Just about two months ago, Kabir Khan was the toast of both audiences and critics with Bajrangi Bhaijaan, a film with a heart. With its naïf hero and its cute as a button kiddo star, the film was nevertheless political. It pleased Indian and Pakistanis alike, an admirable achievement, considering that Pakistanis complain of being reduced to caricatures in Bollywood movies.
Now comes Phantom, replete with some very problematic jingoism of the most juvenile kind, somewhat like a mindless video game that allows young, hormonally charged adolescents to get off by gunning down targets. The problem is the film takes itself much too seriously. This flaw could be overlooked if the film at least kept the viewer engrossed; instead it is listless and fails to even evoke rah-rah patriotism. Some Pakistanis are said to be upset that Khan has now resorted to bashing their country; they shouldn’t, because no one else is going to take this seriously for half a minute.
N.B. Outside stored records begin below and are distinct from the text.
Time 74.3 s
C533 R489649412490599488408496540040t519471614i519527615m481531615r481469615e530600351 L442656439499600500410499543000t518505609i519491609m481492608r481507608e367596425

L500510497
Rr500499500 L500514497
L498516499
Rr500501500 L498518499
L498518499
So is Kabir Khan blowing hot and cold, first getting soppy about Indo-Pak ties and then setting out to teach them a lesson, a bit like our foreign policy, shaking hands one day and a few weeks later refusing to even talk to them. What is he up to?
You can tell it is a Kabir Khan film by one or many of the following features—a political angle, strong Muslim characters (more often than not in situations that allow them to be patriotic), story lines that refer to current affairs, international locations, good looking characters and smart camera work. All these are drawn from his experience as a film maker which took him all over the world to make documentaries. Sometimes, he gets the mix right – his first effort, Kabul Express showed he was a cut above many of his Bollywood peers, the kinds who invested much more in the stunts than in a good story. Occasionally, the weak script of a Kabir Khan movie is elevated by a star with fantastically high wattage, like Salman Khan, who turned an improbable story like Ek Tha Tiger into a runaway hit. All the above mentioned boxes got ticked in that film too. It is therefore fair to ask if Kabir Khan has made five films or one film five times.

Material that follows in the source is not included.